God never gives someone a gift they are not capable of receiving.
If he gives us the gift of Christmas, it is because we all have
 the ability to understand and receive it---Pope Francis

When thinking about ‘confronting oneself’ it is usually thought of being only with aspects of ourselves that keep us in cycles of pain and frustration.  However many have trouble openly expressing the fact that they have gifts that can be used to help others.  Gifts are given, they are not worked for.  Though gifts do have to be developed. 

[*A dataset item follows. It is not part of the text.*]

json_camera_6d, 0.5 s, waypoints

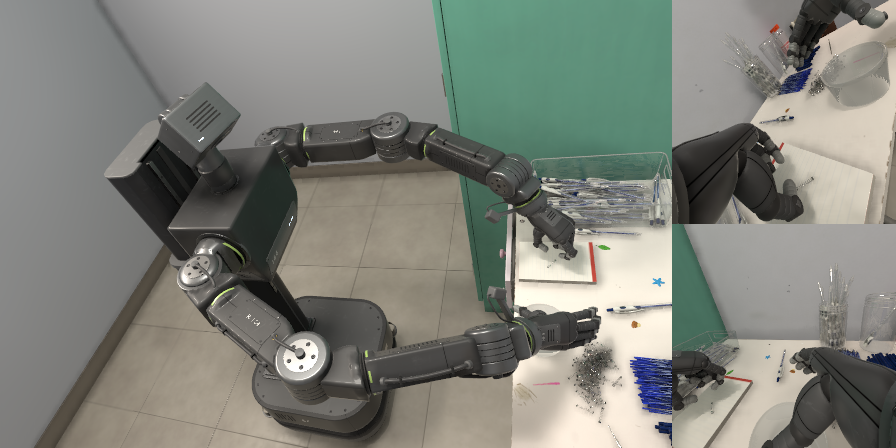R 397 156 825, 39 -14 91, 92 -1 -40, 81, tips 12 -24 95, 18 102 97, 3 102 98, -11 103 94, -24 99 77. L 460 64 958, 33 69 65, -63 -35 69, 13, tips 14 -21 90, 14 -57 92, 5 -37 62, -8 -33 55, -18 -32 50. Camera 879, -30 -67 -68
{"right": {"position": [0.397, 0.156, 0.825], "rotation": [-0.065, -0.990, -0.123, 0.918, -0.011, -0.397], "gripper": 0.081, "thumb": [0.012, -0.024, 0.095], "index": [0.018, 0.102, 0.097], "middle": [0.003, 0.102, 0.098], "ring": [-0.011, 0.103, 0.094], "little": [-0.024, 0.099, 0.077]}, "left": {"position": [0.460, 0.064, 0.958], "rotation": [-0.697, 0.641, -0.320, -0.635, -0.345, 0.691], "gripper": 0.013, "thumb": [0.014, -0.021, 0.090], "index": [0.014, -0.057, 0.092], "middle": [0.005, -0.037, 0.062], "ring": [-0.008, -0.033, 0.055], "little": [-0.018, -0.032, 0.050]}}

Fear can be an obstacle to developing gifts that have not yet been used.  Like speaking before a group, or some form of leadership, or gifts that are supportive of others.  St. Paul mentioned that being a good administer is a gift of the Spirit.  Our gifts are for others, it is a way of washing one another’s feet, as Jesus did during the last supper.  We all have gifts, some may garner more attention, but the so-called ‘humbler’ gifts are also just as important, all are needed for the upbuilding of the society, church, and yes, family and the workplace.

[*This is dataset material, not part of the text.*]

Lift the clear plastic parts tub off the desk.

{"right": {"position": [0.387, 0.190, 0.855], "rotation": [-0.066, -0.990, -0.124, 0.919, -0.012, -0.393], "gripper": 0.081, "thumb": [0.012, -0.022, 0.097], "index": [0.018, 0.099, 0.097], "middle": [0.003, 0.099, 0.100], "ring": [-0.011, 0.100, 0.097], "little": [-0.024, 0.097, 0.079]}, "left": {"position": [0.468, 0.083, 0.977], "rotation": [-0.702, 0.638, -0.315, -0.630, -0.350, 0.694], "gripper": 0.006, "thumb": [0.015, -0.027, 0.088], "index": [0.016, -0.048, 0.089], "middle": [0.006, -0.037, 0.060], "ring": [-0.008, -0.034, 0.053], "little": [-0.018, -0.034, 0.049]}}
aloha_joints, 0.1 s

Once it is understood that our gifts are freely given, it can lead to a deep humility and a desire to use them for the good of others. 



markdohle

To react or respond to life

To react or respond to life
(Self-Confrontation retreat 2017)

Do you not know that in a race all the runners run, but only one gets the prize? Run in such a way as to get the prize. 1 Cor 9:24

++++++++++

When thinking about sports of any kind, we tend to think of competition, besting a worthy opponent and thereby winning the crown.  When seeking to lead a life that is rooted in following our spiritual path, it can take on a different meaning.  Yet the truth of the matter is that we have to give our ‘all’ to something.  This can be done on a conscious level, or we can simply drift, but the heart will go towards what it loves, but if without direction, it will drift towards what promises to lessen pain.  So self-knowledge and the ability to ‘confront-ourselves’ can be placed low on the list of priorities.  We become self-centered, defensive and hard to get along with if our seeking escape from the grind of life becomes too central.  We let go of paradox and seek simple answers that are short sided.  One simple answer is to blame everyone else.  Our families, our upbringing or the fact that no one understands us.  It is a dead end.  Even if there is truth to our assertions, it is still a waste of time and energy.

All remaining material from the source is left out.